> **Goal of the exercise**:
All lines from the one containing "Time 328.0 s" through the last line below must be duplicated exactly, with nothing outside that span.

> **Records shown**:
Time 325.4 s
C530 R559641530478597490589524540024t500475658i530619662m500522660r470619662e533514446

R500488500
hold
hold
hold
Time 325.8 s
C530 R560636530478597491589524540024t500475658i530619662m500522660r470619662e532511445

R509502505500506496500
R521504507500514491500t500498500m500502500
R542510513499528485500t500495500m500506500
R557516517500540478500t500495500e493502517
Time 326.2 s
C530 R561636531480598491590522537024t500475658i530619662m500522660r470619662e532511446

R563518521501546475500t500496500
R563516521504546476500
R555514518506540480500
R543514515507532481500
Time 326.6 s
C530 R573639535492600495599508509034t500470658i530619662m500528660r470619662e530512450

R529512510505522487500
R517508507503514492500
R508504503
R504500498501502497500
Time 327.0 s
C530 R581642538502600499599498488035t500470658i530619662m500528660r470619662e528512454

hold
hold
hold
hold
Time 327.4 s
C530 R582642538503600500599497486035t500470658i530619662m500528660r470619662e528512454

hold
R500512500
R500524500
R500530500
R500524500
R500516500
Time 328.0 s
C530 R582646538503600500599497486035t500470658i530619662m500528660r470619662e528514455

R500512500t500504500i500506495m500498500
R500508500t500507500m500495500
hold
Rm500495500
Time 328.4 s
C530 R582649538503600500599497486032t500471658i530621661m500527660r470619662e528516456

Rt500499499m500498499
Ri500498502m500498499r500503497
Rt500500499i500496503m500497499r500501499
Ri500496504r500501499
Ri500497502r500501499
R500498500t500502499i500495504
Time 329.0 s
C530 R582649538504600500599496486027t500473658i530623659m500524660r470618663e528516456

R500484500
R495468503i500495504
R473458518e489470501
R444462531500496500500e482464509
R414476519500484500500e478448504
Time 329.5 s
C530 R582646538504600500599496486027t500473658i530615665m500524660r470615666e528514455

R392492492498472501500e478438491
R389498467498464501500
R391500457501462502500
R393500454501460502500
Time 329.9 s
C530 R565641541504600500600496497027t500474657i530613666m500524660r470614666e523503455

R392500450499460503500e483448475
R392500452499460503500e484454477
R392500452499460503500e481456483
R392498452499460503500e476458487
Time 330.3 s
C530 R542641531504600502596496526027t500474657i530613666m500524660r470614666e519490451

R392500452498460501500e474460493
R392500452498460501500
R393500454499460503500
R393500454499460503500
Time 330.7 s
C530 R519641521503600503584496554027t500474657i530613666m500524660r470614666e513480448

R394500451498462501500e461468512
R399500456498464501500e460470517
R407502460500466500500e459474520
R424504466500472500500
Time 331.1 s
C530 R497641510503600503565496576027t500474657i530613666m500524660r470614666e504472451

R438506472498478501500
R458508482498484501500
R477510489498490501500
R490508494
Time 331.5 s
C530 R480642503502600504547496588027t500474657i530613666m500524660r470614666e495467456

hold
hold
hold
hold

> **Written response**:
Time 328.0 s
C530 R582646538503600500599497486035t500470658i530619662m500528660r470619662e528514455

R500512500t500504500i500506495m500498500
R500508500t500507500m500495500
hold
Rm500495500
Time 328.4 s
C530 R582649538503600500599497486032t500471658i530621661m500527660r470619662e528516456

Rt500499499m500498499
Ri500498502m500498499r500503497
Rt500500499i500496503m500497499r500501499
Ri500496504r500501499
Ri500497502r500501499
R500498500t500502499i500495504
Time 329.0 s
C530 R582649538504600500599496486027t500473658i530623659m500524660r470618663e528516456

R500484500
R495468503i500495504
R473458518e489470501
R444462531500496500500e482464509
R414476519500484500500e478448504
Time 329.5 s
C530 R582646538504600500599496486027t500473658i530615665m500524660r470615666e528514455

R392492492498472501500e478438491
R389498467498464501500
R391500457501462502500
R393500454501460502500
Time 329.9 s
C530 R565641541504600500600496497027t500474657i530613666m500524660r470614666e523503455

R392500450499460503500e483448475
R392500452499460503500e484454477
R392500452499460503500e481456483
R392498452499460503500e476458487
Time 330.3 s
C530 R542641531504600502596496526027t500474657i530613666m500524660r470614666e519490451

R392500452498460501500e474460493
R392500452498460501500
R393500454499460503500
R393500454499460503500
Time 330.7 s
C530 R519641521503600503584496554027t500474657i530613666m500524660r470614666e513480448

R394500451498462501500e461468512
R399500456498464501500e460470517
R407502460500466500500e459474520
R424504466500472500500
Time 331.1 s
C530 R497641510503600503565496576027t500474657i530613666m500524660r470614666e504472451

R438506472498478501500
R458508482498484501500
R477510489498490501500
R490508494
Time 331.5 s
C530 R480642503502600504547496588027t500474657i530613666m500524660r470614666e495467456

hold
hold
hold
hold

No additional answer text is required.